2015年7月、軍艦島を含めた『明治日本の産業革命遺産』が世界文化遺産に登録されると、韓国内では俄然(がぜん)、「徴用工問題」が浮上し、過去の日本の歴史を糾弾するため徴用工像の建立が始まった。これまでの慰安婦像に比べると、格段に速い反応である。
歴史問題の新たな捏造
これに対して日本政府は「遺憾の意」を示したに止まり、それ以上の措置は取らなかったようである。これでは、韓国側が新たな「歴史問題」を捏造(ねつぞう)し、一方的に民族感情を昂(たか)ぶらせるだけである。
なぜならこの行動様式は、核開発やミサイル発射実験で日本を恫喝(どうかつ)したつもりの北朝鮮とも近いものがあるからだ。相手が下手に出ると増長し、少しでも強硬な姿勢を示すと、今度は必死になって反論を試みるのだ。
一部の評論家のように、この行動様式を揶揄(やゆ)して嫌韓感情を煽(あお)るのも感心しない。彼ら(韓国側)には彼らなりの「正義」があるからで、意味なく民族感情を高揚させているわけではない。彼らとしては、彼らの「歴史認識」を日本側が認めて反省の意を示すことで、自尊感情を充足させようとしているだけなのだ。
歴史的に韓国領であったことのない竹島が、韓国側にとって「民族の自尊心」や「独立の象徴」となるのはそのためで、彼らが問題にしているのは歴史の事実ではなく、歴史に対する認識だからである。

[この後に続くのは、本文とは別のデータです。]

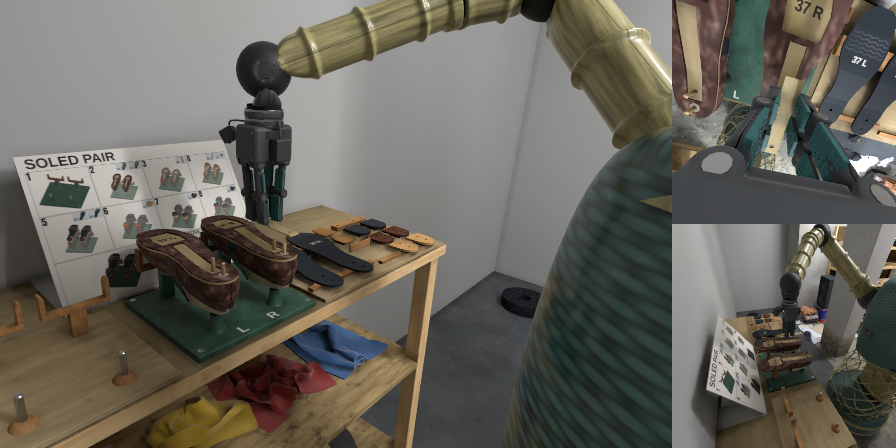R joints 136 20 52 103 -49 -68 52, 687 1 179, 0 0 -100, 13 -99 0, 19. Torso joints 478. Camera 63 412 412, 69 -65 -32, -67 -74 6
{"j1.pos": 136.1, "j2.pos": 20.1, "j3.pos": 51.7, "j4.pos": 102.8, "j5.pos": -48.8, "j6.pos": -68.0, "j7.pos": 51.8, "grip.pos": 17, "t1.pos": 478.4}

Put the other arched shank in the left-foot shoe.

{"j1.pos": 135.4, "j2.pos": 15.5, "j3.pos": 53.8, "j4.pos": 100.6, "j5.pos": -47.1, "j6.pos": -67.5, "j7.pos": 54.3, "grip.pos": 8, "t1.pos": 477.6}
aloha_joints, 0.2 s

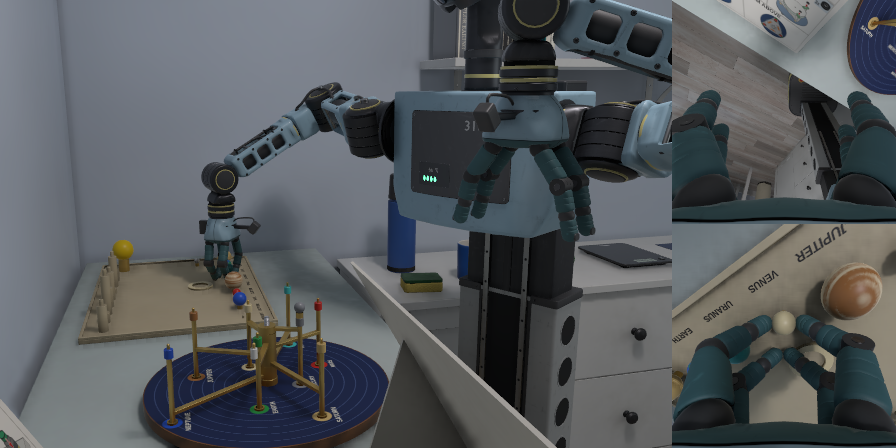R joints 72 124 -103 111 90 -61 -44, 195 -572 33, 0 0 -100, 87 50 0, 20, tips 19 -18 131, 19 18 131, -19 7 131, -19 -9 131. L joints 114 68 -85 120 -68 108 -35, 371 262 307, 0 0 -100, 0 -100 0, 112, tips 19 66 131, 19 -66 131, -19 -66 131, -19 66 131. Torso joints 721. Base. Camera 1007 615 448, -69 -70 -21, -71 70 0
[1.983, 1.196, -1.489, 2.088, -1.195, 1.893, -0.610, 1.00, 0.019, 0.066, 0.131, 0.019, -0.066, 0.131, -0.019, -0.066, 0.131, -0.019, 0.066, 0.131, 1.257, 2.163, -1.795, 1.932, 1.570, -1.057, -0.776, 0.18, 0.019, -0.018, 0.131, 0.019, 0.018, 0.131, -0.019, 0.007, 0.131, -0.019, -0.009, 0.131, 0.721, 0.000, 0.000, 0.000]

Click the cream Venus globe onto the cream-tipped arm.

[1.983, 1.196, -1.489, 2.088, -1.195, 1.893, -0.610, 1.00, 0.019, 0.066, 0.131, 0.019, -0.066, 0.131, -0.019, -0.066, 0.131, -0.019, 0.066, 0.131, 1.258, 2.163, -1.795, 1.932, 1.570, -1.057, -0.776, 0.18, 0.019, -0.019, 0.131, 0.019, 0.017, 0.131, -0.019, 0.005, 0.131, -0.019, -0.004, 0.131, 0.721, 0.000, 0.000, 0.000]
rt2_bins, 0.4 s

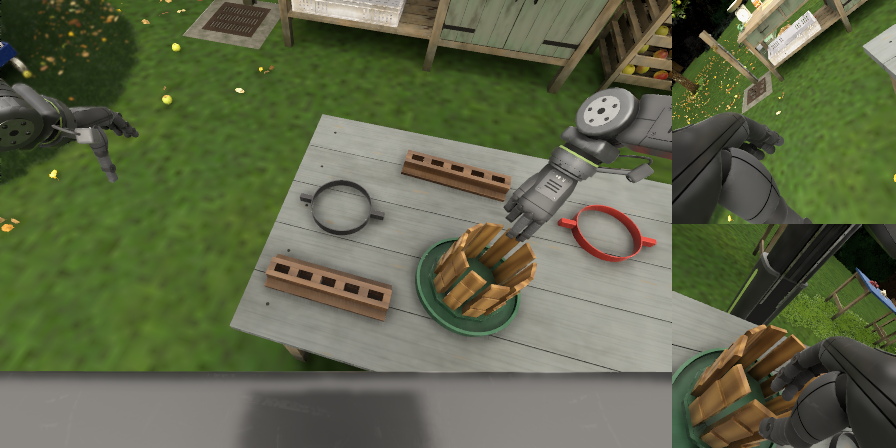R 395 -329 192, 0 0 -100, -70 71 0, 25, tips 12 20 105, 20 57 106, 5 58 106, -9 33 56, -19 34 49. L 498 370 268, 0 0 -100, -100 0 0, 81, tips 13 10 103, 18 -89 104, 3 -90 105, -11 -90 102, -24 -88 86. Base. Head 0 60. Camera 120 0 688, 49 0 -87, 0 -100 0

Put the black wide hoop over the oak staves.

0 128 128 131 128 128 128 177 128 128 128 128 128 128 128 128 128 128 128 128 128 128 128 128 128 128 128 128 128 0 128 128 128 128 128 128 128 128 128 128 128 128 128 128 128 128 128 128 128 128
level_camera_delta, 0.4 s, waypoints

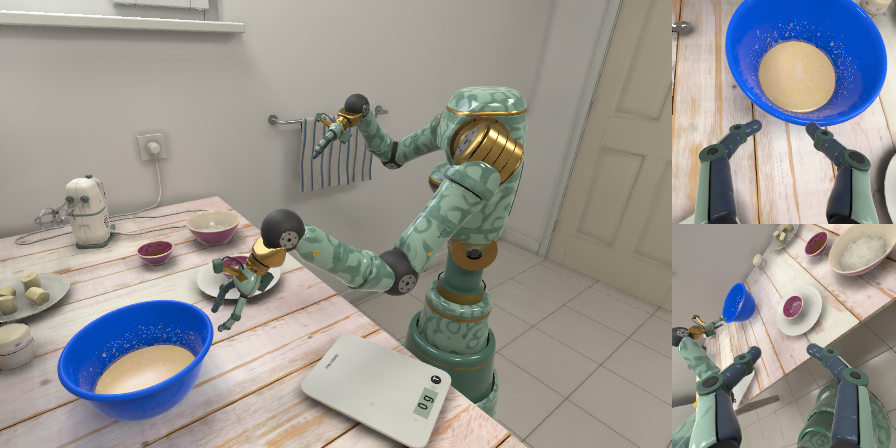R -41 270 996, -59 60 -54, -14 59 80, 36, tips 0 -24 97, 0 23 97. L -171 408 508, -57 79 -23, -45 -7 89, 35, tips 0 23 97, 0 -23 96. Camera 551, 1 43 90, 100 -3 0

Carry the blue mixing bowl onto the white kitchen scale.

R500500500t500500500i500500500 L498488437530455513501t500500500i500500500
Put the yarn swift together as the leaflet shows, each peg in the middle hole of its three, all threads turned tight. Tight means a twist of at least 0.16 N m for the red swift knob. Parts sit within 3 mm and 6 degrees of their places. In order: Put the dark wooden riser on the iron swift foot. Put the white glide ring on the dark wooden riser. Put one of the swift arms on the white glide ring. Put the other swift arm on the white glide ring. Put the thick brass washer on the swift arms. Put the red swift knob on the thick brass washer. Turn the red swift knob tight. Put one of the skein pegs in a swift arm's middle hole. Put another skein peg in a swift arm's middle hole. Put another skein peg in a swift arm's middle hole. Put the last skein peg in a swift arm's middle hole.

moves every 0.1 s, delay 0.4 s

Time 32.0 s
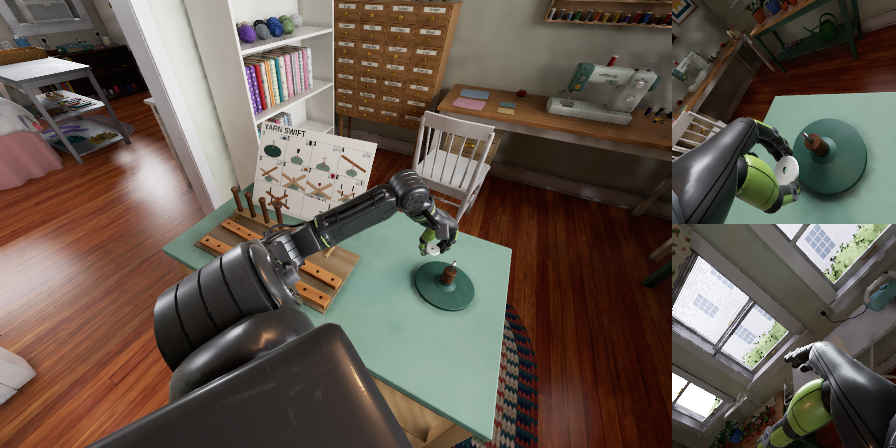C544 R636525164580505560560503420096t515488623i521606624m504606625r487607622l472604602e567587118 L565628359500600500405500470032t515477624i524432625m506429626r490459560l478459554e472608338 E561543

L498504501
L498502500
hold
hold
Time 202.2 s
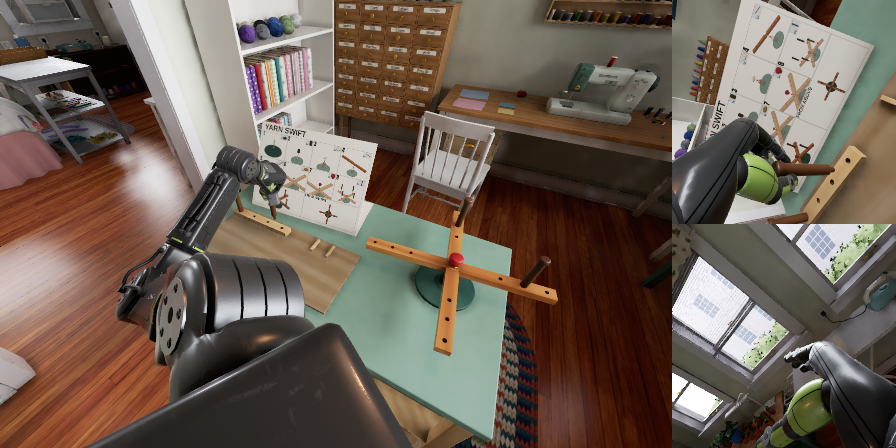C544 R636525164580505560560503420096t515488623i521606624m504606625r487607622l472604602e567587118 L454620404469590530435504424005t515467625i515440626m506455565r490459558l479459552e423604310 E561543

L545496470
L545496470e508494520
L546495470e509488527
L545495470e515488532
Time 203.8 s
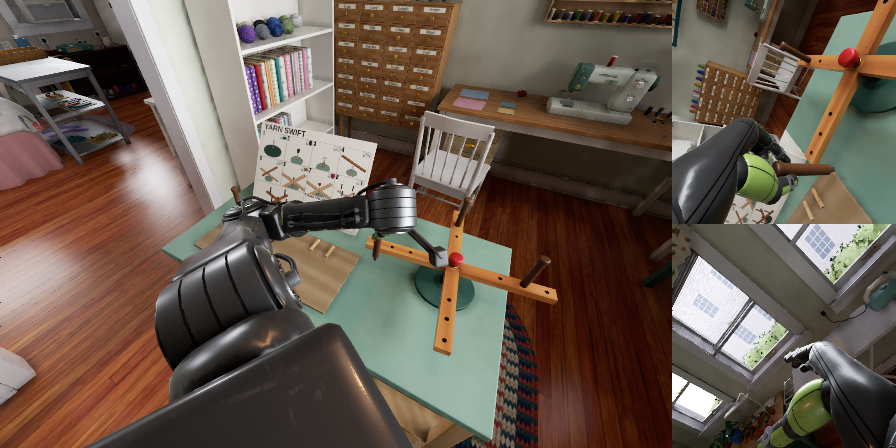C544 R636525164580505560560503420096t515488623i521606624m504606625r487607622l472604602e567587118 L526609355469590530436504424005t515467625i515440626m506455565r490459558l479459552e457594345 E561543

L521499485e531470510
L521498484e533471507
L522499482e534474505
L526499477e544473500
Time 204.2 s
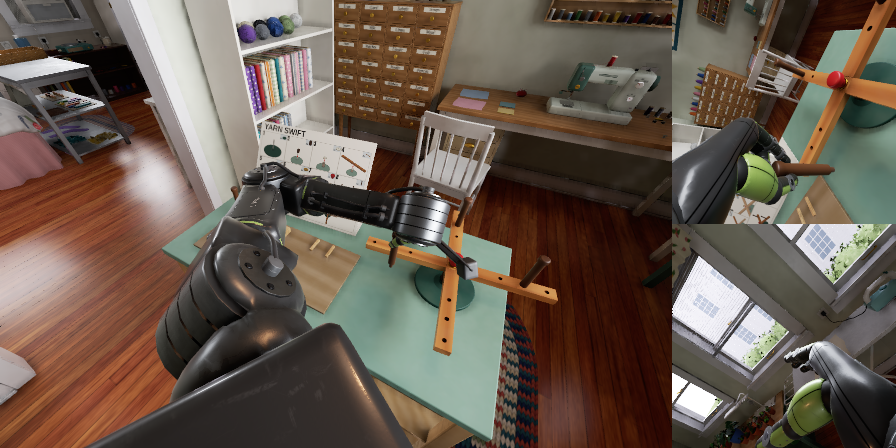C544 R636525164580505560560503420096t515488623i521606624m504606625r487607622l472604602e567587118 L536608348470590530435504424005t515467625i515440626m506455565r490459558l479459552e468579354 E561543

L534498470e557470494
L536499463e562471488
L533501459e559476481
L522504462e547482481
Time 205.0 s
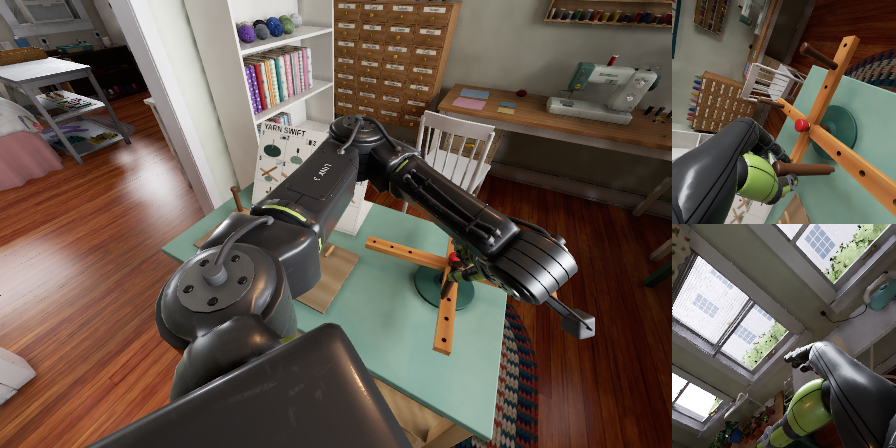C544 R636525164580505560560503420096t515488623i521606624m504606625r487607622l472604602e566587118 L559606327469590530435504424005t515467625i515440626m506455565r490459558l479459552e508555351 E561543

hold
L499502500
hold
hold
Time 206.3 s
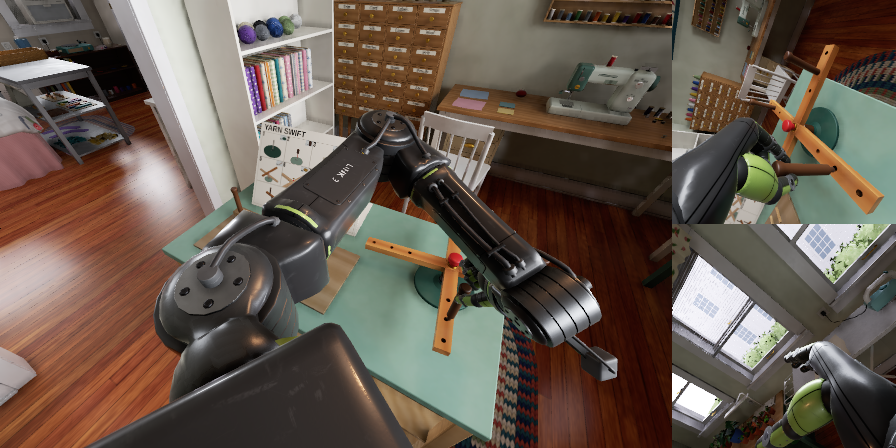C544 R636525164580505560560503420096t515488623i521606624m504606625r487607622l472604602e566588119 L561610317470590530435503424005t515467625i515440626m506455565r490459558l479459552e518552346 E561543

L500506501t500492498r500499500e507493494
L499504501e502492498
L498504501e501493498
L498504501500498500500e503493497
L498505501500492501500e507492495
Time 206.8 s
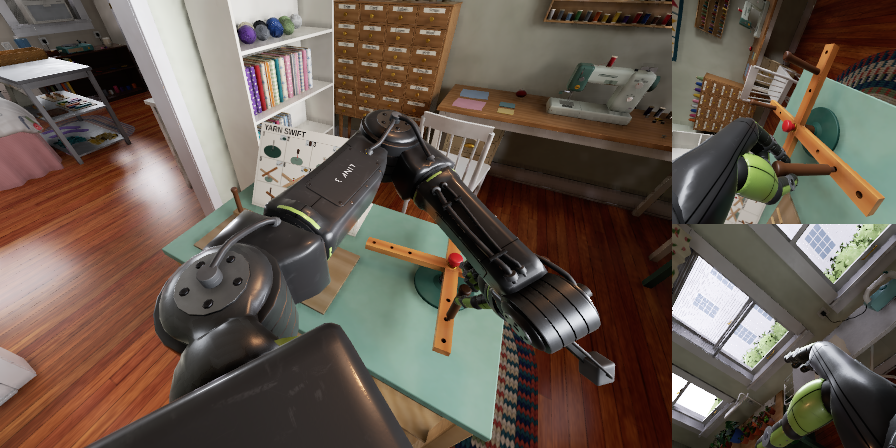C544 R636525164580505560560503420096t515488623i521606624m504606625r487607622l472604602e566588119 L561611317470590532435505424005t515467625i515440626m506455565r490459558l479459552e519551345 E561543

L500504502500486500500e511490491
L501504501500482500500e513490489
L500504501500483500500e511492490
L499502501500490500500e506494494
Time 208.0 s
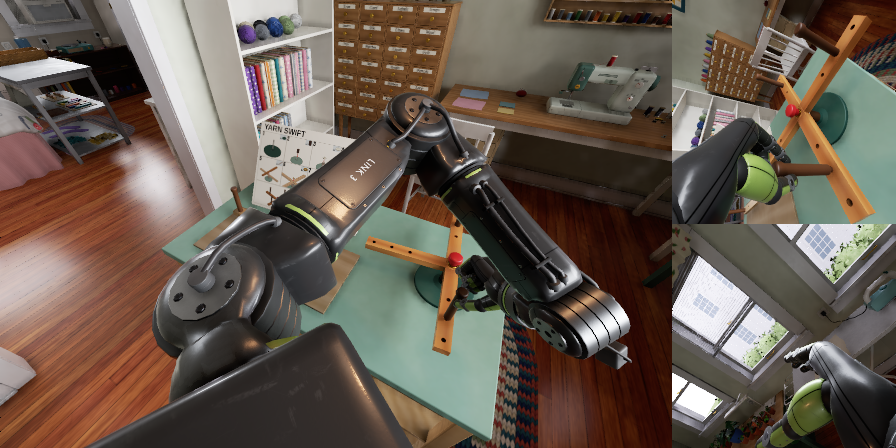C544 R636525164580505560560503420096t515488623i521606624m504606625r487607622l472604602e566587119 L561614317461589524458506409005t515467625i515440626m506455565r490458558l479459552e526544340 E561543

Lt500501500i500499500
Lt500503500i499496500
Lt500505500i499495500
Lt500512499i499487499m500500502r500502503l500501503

これに対し、日本政府が「竹島は歴史的にも国際法上も日本の固有の領土だ」と発言したところで、彼らは自らの歴史認識の誤りに気がつくはずもない。日本政府は、効力のない発言を何十年となく繰り返し、これからも続けていくことだろう。
韓国が日本海を東海と言い出したのは戦後だ
日本の書店には、嫌韓ブームにあやかって相変わらず韓国批判の書籍が並んでいる。だが、それらは、韓国側を挑発することはあっても、それで日韓の懸案事項が解決することはない。馬に向かって「鹿になれ」といい、鹿に向かって「馬になれ」といっても、馬は馬で、鹿は鹿でしかないからだ。日本は日本、韓国は韓国だということである。相手を攻めるには、その特性を理解し、攻略すべきである。
その一つの例として、近年、日韓の懸案となっている「日本海の呼称」問題がある。この9月、韓国政府が公開した日本語版の広報ビデオ(「過去・現在・未来の名前、東海」)では、日本海について、「2千年以上にわたって使われてきたこの海の最も古い名前、東海」と説明し、ここでも歴史問題としている。